После того как золотая медаль была наконец торжественно водружена на шею российского борца, Александр в ранге уже двукратного олимпийского чемпиона солировал перед диктофонами и камерами в окружении почти исключительно западных журналистов.
– Какой медали вы больше радовались – сеульской или барселонской?
– Конечно же, этой. Радоваться в Сеуле у меня совершенно не было сил. А здесь и не напрягался особенно, но Олимпийские игры есть Олимпийские игры. Выиграл – значит, герой.

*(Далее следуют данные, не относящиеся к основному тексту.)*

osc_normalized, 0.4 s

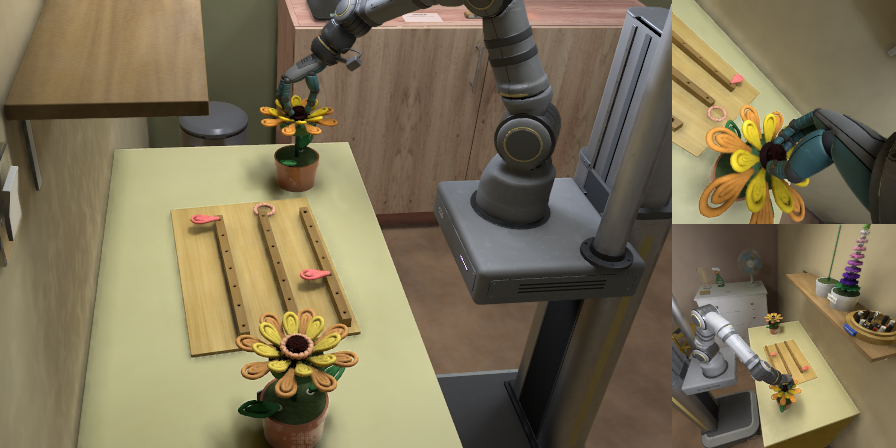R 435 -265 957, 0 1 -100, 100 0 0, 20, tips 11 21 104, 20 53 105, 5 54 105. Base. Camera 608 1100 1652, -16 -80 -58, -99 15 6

– Расскажите о ваших ощущениях во время финальной схватки.
– А что рассказывать? Как боксеры говорят: я его – тюк, он меня – тюк. Я его – тюк, и попал.
– Вы не устали от побед?
– Я слишком хорошо помню все свои поражения, особенно последнее – в 1987 году на чемпионате СССР. Поэтому победы надоесть мне не могут.
– Когда вы в последний раз проигрывали иностранным борцам?
– Ни разу в жизни.
– Правда, что вы пишете стихи?
– Я бы не стал называть то, что я пишу, стихами.
– Говорят, вас приглашали сниматься в Голливуд?
– Говорят.
– И уже назначены пробы?
– Пока нет.
– Но у вас есть агент?
– Думаю, что это не имеет никакого отношения к Олимпийским играм.
– Можно узнать, какую роль вам предложили?
– Играть бородавку на лице динозавра…
* * *
В борцовский зал я попала в тот день случайно. Кто-то из коллег принес мне прямо в бассейн записку от руководителя бригады «Спорт-Экспресс» в Барселоне Владимира Гескина: «Сразу после заплывов постарайся успеть на борьбу. Это барселонский институт физкультуры – соседнее с бассейном здание. Сегодня должен выиграть Карелин. Никто из наших туда физически не успевает, так что вся надежда на тебя…»
Это был приказ. Проклиная все на свете: позднее время, Гескина, американцев, выигравших у Объединенной команды комбинированную эстафету в плавании и порядком подпортивших настроение всем российским болельщикам, – я сломя голову помчалась в соседний зал, судорожно вспоминая на бегу, что мне известно о греко-римской борьбе.
В голову навязчиво лез единственный эпизод. В конце восьмидесятых я погнала на сервис свою «Ниву». Эти модели тогда обслуживала лишь одна станция в Москве, поэтому приезжать следовало как можно раньше.
Очередь я заняла одной из первых, но въехать на территорию мне никто не позволил. Мимо по отмашке того или иного автослесаря в ворота периодически заезжали другие машины. После пяти или шести часов ожидания я не выдержала – заплакала, усевшись прямо на тротуарный бордюр и уткнувшись лицом в колени.